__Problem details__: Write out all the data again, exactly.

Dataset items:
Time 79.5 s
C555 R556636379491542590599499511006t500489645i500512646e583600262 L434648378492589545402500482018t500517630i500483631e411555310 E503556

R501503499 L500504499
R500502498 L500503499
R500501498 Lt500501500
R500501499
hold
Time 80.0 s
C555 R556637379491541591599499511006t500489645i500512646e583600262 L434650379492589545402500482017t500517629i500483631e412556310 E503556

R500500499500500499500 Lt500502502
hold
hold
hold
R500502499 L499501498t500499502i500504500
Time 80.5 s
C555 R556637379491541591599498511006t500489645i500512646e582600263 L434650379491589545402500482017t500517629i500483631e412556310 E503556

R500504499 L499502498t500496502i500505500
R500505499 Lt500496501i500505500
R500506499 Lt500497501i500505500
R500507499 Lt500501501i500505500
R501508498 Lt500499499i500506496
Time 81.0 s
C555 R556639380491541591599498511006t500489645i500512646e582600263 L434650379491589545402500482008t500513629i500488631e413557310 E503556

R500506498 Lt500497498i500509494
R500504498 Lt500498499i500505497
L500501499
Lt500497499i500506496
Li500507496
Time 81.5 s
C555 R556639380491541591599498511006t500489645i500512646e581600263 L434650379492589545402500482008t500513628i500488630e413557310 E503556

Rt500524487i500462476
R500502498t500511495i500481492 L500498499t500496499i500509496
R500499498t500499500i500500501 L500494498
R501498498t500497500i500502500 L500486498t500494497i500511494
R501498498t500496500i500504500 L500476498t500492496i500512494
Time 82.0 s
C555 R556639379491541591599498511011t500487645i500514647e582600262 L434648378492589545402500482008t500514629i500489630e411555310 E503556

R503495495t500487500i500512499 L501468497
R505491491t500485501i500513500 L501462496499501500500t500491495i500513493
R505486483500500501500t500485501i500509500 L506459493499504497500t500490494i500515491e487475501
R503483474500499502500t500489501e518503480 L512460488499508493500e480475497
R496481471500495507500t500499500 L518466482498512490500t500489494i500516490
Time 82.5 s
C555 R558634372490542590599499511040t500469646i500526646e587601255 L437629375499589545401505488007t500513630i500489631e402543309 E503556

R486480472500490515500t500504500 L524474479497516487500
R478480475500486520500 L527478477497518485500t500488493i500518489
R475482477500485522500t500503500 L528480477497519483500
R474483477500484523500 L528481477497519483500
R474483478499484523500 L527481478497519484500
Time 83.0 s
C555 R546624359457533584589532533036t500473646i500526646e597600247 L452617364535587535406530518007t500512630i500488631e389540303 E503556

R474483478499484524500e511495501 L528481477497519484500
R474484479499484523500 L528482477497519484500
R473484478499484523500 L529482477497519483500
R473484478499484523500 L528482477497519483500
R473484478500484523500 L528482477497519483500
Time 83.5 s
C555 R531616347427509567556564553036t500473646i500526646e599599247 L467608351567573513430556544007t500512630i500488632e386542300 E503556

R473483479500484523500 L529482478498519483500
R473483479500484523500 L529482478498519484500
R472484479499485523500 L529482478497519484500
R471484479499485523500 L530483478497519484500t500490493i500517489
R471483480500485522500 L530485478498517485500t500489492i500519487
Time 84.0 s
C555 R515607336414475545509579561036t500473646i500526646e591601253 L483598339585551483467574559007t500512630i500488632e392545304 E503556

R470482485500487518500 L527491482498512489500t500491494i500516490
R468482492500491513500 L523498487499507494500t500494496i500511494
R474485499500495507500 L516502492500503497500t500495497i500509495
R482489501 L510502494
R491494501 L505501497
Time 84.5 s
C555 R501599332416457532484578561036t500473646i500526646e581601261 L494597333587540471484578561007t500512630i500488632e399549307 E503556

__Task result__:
Time 79.5 s
C555 R556636379491542590599499511006t500489645i500512646e583600262 L434648378492589545402500482018t500517630i500483631e411555310 E503556

R501503499 L500504499
R500502498 L500503499
R500501498 Lt500501500
R500501499
hold
Time 80.0 s
C555 R556637379491541591599499511006t500489645i500512646e583600262 L434650379492589545402500482017t500517629i500483631e412556310 E503556

R500500499500500499500 Lt500502502
hold
hold
hold
R500502499 L499501498t500499502i500504500
Time 80.5 s
C555 R556637379491541591599498511006t500489645i500512646e582600263 L434650379491589545402500482017t500517629i500483631e412556310 E503556

R500504499 L499502498t500496502i500505500
R500505499 Lt500496501i500505500
R500506499 Lt500497501i500505500
R500507499 Lt500501501i500505500
R501508498 Lt500499499i500506496
Time 81.0 s
C555 R556639380491541591599498511006t500489645i500512646e582600263 L434650379491589545402500482008t500513629i500488631e413557310 E503556

R500506498 Lt500497498i500509494
R500504498 Lt500498499i500505497
L500501499
Lt500497499i500506496
Li500507496
Time 81.5 s
C555 R556639380491541591599498511006t500489645i500512646e581600263 L434650379492589545402500482008t500513628i500488630e413557310 E503556

Rt500524487i500462476
R500502498t500511495i500481492 L500498499t500496499i500509496
R500499498t500499500i500500501 L500494498
R501498498t500497500i500502500 L500486498t500494497i500511494
R501498498t500496500i500504500 L500476498t500492496i500512494
Time 82.0 s
C555 R556639379491541591599498511011t500487645i500514647e582600262 L434648378492589545402500482008t500514629i500489630e411555310 E503556

R503495495t500487500i500512499 L501468497
R505491491t500485501i500513500 L501462496499501500500t500491495i500513493
R505486483500500501500t500485501i500509500 L506459493499504497500t500490494i500515491e487475501
R503483474500499502500t500489501e518503480 L512460488499508493500e480475497
R496481471500495507500t500499500 L518466482498512490500t500489494i500516490
Time 82.5 s
C555 R558634372490542590599499511040t500469646i500526646e587601255 L437629375499589545401505488007t500513630i500489631e402543309 E503556

R486480472500490515500t500504500 L524474479497516487500
R478480475500486520500 L527478477497518485500t500488493i500518489
R475482477500485522500t500503500 L528480477497519483500
R474483477500484523500 L528481477497519483500
R474483478499484523500 L527481478497519484500
Time 83.0 s
C555 R546624359457533584589532533036t500473646i500526646e597600247 L452617364535587535406530518007t500512630i500488631e389540303 E503556

R474483478499484524500e511495501 L528481477497519484500
R474484479499484523500 L528482477497519484500
R473484478499484523500 L529482477497519483500
R473484478499484523500 L528482477497519483500
R473484478500484523500 L528482477497519483500
Time 83.5 s
C555 R531616347427509567556564553036t500473646i500526646e599599247 L467608351567573513430556544007t500512630i500488632e386542300 E503556

R473483479500484523500 L529482478498519483500
R473483479500484523500 L529482478498519484500
R472484479499485523500 L529482478497519484500
R471484479499485523500 L530483478497519484500t500490493i500517489
R471483480500485522500 L530485478498517485500t500489492i500519487
Time 84.0 s
C555 R515607336414475545509579561036t500473646i500526646e591601253 L483598339585551483467574559007t500512630i500488632e392545304 E503556

R470482485500487518500 L527491482498512489500t500491494i500516490
R468482492500491513500 L523498487499507494500t500494496i500511494
R474485499500495507500 L516502492500503497500t500495497i500509495
R482489501 L510502494
R491494501 L505501497
Time 84.5 s
C555 R501599332416457532484578561036t500473646i500526646e581601261 L494597333587540471484578561007t500512630i500488632e399549307 E503556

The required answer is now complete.